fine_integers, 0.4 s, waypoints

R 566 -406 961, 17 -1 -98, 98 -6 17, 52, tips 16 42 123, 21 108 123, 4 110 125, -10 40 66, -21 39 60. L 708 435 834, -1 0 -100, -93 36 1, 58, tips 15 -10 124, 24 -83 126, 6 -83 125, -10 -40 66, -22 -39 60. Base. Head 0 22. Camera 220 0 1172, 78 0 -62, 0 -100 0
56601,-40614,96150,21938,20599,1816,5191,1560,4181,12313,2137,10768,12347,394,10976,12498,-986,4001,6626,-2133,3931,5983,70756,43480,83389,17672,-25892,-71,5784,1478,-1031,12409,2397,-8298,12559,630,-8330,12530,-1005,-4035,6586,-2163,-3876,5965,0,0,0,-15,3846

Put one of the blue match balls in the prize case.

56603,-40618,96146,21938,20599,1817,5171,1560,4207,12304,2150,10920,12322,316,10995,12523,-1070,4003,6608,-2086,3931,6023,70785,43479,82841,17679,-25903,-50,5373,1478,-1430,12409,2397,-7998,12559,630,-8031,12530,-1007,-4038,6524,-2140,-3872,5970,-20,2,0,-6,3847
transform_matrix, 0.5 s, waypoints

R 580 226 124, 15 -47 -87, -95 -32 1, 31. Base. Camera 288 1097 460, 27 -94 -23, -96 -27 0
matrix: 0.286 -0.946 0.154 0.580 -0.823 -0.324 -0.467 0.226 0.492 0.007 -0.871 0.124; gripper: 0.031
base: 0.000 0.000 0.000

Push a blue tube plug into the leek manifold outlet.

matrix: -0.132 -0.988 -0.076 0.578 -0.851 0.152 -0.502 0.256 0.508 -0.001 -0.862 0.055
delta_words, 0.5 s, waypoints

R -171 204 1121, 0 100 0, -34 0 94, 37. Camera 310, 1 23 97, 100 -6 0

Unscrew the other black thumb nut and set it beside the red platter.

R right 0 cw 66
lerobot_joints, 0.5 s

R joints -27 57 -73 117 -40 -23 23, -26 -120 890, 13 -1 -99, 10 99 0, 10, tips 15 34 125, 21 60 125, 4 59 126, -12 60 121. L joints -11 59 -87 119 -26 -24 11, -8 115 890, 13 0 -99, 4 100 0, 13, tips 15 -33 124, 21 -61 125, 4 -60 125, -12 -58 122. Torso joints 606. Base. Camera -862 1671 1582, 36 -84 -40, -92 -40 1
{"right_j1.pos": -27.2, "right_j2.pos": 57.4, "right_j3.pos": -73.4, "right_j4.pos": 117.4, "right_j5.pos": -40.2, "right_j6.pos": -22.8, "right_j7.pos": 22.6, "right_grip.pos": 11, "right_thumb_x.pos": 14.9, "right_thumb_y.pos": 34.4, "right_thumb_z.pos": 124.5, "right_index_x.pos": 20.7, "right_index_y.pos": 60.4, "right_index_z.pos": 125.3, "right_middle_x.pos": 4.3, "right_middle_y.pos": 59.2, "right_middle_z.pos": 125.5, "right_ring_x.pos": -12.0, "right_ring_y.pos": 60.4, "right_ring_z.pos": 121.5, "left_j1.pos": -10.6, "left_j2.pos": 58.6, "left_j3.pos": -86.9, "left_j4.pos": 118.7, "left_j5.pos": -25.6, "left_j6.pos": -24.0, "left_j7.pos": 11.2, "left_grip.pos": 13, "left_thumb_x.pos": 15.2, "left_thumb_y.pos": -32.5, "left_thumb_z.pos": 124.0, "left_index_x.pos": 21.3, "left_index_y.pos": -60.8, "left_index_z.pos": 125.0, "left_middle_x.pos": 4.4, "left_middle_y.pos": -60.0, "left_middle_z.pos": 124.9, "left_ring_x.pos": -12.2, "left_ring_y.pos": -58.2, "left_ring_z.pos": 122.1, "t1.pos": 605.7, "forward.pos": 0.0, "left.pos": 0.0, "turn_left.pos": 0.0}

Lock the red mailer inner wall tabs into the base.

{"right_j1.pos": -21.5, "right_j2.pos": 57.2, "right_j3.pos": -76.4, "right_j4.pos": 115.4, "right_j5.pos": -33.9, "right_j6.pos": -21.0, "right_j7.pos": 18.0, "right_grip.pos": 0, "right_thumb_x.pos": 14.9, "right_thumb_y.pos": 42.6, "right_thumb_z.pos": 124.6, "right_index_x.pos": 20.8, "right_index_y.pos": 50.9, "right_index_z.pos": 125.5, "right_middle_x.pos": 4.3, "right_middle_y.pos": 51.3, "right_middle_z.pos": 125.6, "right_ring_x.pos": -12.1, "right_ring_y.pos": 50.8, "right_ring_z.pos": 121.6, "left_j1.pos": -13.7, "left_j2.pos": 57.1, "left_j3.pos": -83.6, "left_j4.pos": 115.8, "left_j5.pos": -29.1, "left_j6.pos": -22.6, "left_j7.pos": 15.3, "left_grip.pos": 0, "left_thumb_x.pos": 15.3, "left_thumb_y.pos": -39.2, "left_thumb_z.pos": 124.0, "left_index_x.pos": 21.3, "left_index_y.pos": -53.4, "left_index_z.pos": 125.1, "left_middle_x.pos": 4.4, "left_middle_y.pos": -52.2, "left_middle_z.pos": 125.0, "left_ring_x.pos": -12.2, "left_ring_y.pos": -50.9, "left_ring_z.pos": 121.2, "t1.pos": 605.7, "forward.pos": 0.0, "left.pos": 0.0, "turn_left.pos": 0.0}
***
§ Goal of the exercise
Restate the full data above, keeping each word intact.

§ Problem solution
fine_integers, 0.4 s, waypoints

R 566 -406 961, 17 -1 -98, 98 -6 17, 52, tips 16 42 123, 21 108 123, 4 110 125, -10 40 66, -21 39 60. L 708 435 834, -1 0 -100, -93 36 1, 58, tips 15 -10 124, 24 -83 126, 6 -83 125, -10 -40 66, -22 -39 60. Base. Head 0 22. Camera 220 0 1172, 78 0 -62, 0 -100 0
56601,-40614,96150,21938,20599,1816,5191,1560,4181,12313,2137,10768,12347,394,10976,12498,-986,4001,6626,-2133,3931,5983,70756,43480,83389,17672,-25892,-71,5784,1478,-1031,12409,2397,-8298,12559,630,-8330,12530,-1005,-4035,6586,-2163,-3876,5965,0,0,0,-15,3846

Put one of the blue match balls in the prize case.

56603,-40618,96146,21938,20599,1817,5171,1560,4207,12304,2150,10920,12322,316,10995,12523,-1070,4003,6608,-2086,3931,6023,70785,43479,82841,17679,-25903,-50,5373,1478,-1430,12409,2397,-7998,12559,630,-8031,12530,-1007,-4038,6524,-2140,-3872,5970,-20,2,0,-6,3847
transform_matrix, 0.5 s, waypoints

R 580 226 124, 15 -47 -87, -95 -32 1, 31. Base. Camera 288 1097 460, 27 -94 -23, -96 -27 0
matrix: 0.286 -0.946 0.154 0.580 -0.823 -0.324 -0.467 0.226 0.492 0.007 -0.871 0.124; gripper: 0.031
base: 0.000 0.000 0.000

Push a blue tube plug into the leek manifold outlet.

matrix: -0.132 -0.988 -0.076 0.578 -0.851 0.152 -0.502 0.256 0.508 -0.001 -0.862 0.055
delta_words, 0.5 s, waypoints

R -171 204 1121, 0 100 0, -34 0 94, 37. Camera 310, 1 23 97, 100 -6 0

Unscrew the other black thumb nut and set it beside the red platter.

R right 0 cw 66
lerobot_joints, 0.5 s

R joints -27 57 -73 117 -40 -23 23, -26 -120 890, 13 -1 -99, 10 99 0, 10, tips 15 34 125, 21 60 125, 4 59 126, -12 60 121. L joints -11 59 -87 119 -26 -24 11, -8 115 890, 13 0 -99, 4 100 0, 13, tips 15 -33 124, 21 -61 125, 4 -60 125, -12 -58 122. Torso joints 606. Base. Camera -862 1671 1582, 36 -84 -40, -92 -40 1
{"right_j1.pos": -27.2, "right_j2.pos": 57.4, "right_j3.pos": -73.4, "right_j4.pos": 117.4, "right_j5.pos": -40.2, "right_j6.pos": -22.8, "right_j7.pos": 22.6, "right_grip.pos": 11, "right_thumb_x.pos": 14.9, "right_thumb_y.pos": 34.4, "right_thumb_z.pos": 124.5, "right_index_x.pos": 20.7, "right_index_y.pos": 60.4, "right_index_z.pos": 125.3, "right_middle_x.pos": 4.3, "right_middle_y.pos": 59.2, "right_middle_z.pos": 125.5, "right_ring_x.pos": -12.0, "right_ring_y.pos": 60.4, "right_ring_z.pos": 121.5, "left_j1.pos": -10.6, "left_j2.pos": 58.6, "left_j3.pos": -86.9, "left_j4.pos": 118.7, "left_j5.pos": -25.6, "left_j6.pos": -24.0, "left_j7.pos": 11.2, "left_grip.pos": 13, "left_thumb_x.pos": 15.2, "left_thumb_y.pos": -32.5, "left_thumb_z.pos": 124.0, "left_index_x.pos": 21.3, "left_index_y.pos": -60.8, "left_index_z.pos": 125.0, "left_middle_x.pos": 4.4, "left_middle_y.pos": -60.0, "left_middle_z.pos": 124.9, "left_ring_x.pos": -12.2, "left_ring_y.pos": -58.2, "left_ring_z.pos": 122.1, "t1.pos": 605.7, "forward.pos": 0.0, "left.pos": 0.0, "turn_left.pos": 0.0}

Lock the red mailer inner wall tabs into the base.

{"right_j1.pos": -21.5, "right_j2.pos": 57.2, "right_j3.pos": -76.4, "right_j4.pos": 115.4, "right_j5.pos": -33.9, "right_j6.pos": -21.0, "right_j7.pos": 18.0, "right_grip.pos": 0, "right_thumb_x.pos": 14.9, "right_thumb_y.pos": 42.6, "right_thumb_z.pos": 124.6, "right_index_x.pos": 20.8, "right_index_y.pos": 50.9, "right_index_z.pos": 125.5, "right_middle_x.pos": 4.3, "right_middle_y.pos": 51.3, "right_middle_z.pos": 125.6, "right_ring_x.pos": -12.1, "right_ring_y.pos": 50.8, "right_ring_z.pos": 121.6, "left_j1.pos": -13.7, "left_j2.pos": 57.1, "left_j3.pos": -83.6, "left_j4.pos": 115.8, "left_j5.pos": -29.1, "left_j6.pos": -22.6, "left_j7.pos": 15.3, "left_grip.pos": 0, "left_thumb_x.pos": 15.3, "left_thumb_y.pos": -39.2, "left_thumb_z.pos": 124.0, "left_index_x.pos": 21.3, "left_index_y.pos": -53.4, "left_index_z.pos": 125.1, "left_middle_x.pos": 4.4, "left_middle_y.pos": -52.2, "left_middle_z.pos": 125.0, "left_ring_x.pos": -12.2, "left_ring_y.pos": -50.9, "left_ring_z.pos": 121.2, "t1.pos": 605.7, "forward.pos": 0.0, "left.pos": 0.0, "turn_left.pos": 0.0}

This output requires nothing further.